Note that even though the function template m has templatized on two types : R and T, we've provided only ONE type when calling it. That is, we've written m<int>(10) as opposed to m<int,int>(10). There is no harm in writing the later, but its okay, if you don't. But sometimes you've to specif both, even if one type T can be deduced. It is when the order of type parameters is different as shown below:

template<typename T, typename R> //note the order : its swapped now!
R n(const T &t) {}

Now, you've to provide both types:

n(10); //error - R cannot be deduced!
n<int>(10); //error - R still cannot be deduced, since its the second argument!
n<int,int>(10); //ok

The new thing here is : the order of type parameters is also important.

Anyway, this covers only the elementary concept. Now I would suggest you to read some good book on templates, to learn all the advanced things regarding type deduction.

In general, you need to explicitly specify the types when the compiler can't figure it out on its own.
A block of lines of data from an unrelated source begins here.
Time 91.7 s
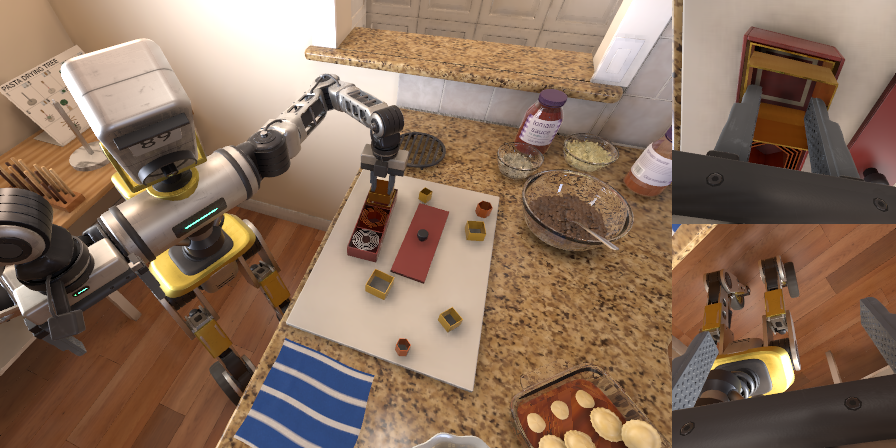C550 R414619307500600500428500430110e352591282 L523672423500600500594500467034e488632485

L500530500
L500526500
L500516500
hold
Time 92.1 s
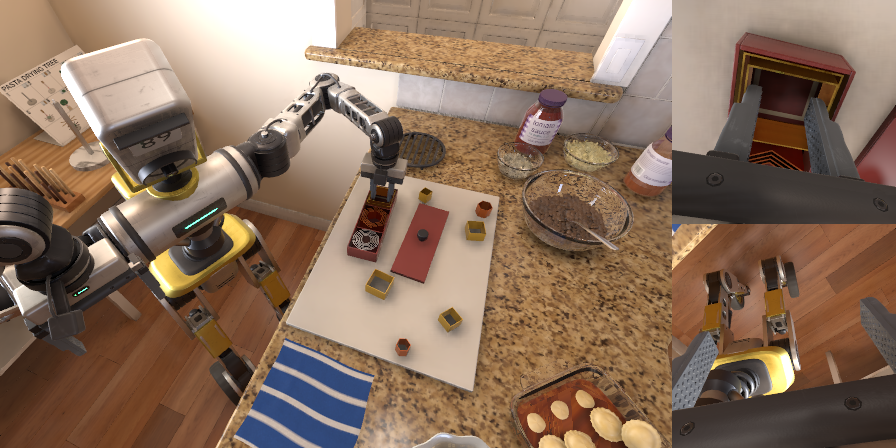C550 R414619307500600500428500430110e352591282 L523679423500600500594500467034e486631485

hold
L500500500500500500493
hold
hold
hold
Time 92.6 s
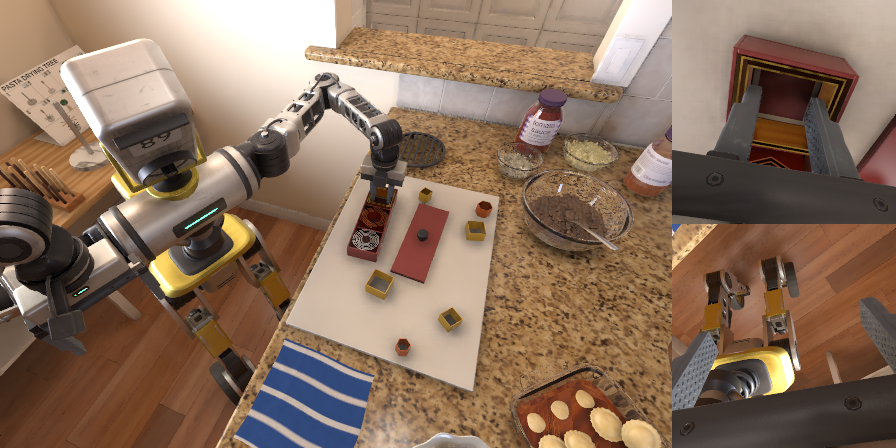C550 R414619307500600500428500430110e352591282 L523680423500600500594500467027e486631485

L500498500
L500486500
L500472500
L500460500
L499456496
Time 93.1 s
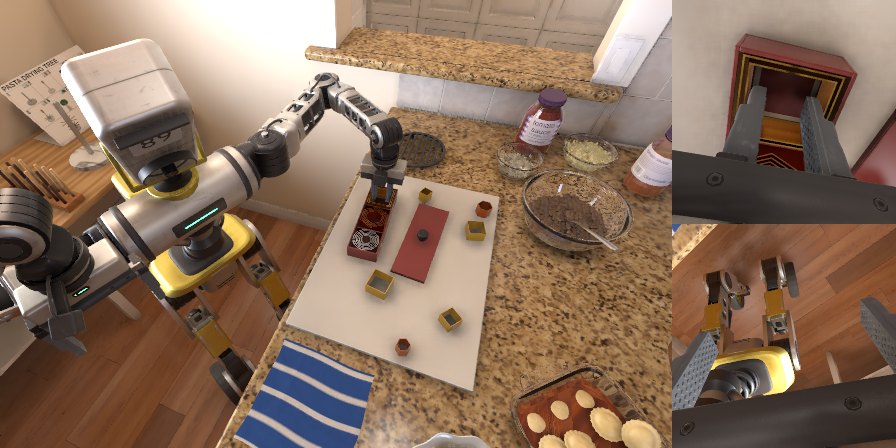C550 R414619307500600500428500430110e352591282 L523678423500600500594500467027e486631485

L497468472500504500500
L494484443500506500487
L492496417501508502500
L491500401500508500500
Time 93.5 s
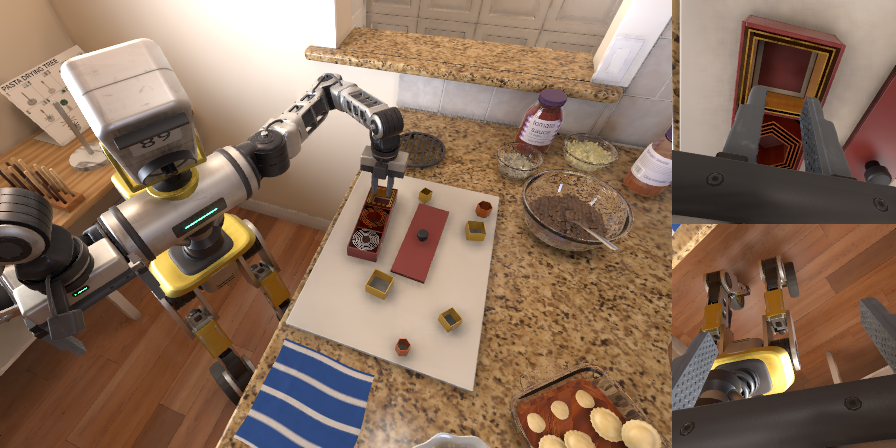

As you mentioned, this often happens when the return type is templatized, since the return type cannot be inferred from the function call.

Template classes have the same problem -- instantiating a std::vector offers no way for the compiler to determine what type your vector is storing, so you need to specify std::vector<int> and so forth.

The type resolution is only performed in the case of function arguments, so it may be easier to view that as the special case; ordinarily, the compiler is unable to guess what type(s) to use.

The simple answer is that you need to provide the types when the compiler cannot deduce the types by itself, or when you want the template to be instantiated with a particular type that is different from what the compiler will deduce.

There are different circumstances when the compiler cannot deduce a type. Because type deduction is only applied to the arguments (as is the case with overload resolution) if the return type does not appear as an argument that is deducible, then you will have to specify it. But there are other circumstances when type deduction will not work:

template <typename R> R f(); // Return type is never deduced by itself
template <typename T>
T min( T const & lhs, T const & rhs );
min( 1, 2 );                 // Return type is deducible from arguments
min( 1.0, 2 );               // T is not deducible (no perfect match)
min<double>( 1.0, 2 );       // Now it is ok: forced to be double
min<double>( 1, 2 );         // Compiler will deduce int, but we want double

template <typename T>
void print_ptr( T* p );
print_ptr<void>( 0 );        // 0 is a valid T* for any T, select manually one

template <typename T>
T min( T lhs, T rhs );
int a = 5, b = 7;
min<int&>(a,b)++;            // Type deduction will drop & by default and call
                             // min<int>(a,b), force the type to be a reference

template <typename C>
typename C::value_type
min_value( typename C::const_iterator begin, typename C::const_iterator end );
std::vector<int> v;
min_value<std::vector<int> >( v.begin(), v.end() ); 
                                 // Argument type is not deducible, there are 
                                 // potentially infinite C that match the constraints
                                 // and the compiler would be forced to instantiate
                                 // all

There are probably more reasons for an argument type cannot be deduced, you can take a look at §14.8.2.1 in the standard for the specifics of deduction of arguments from a function call.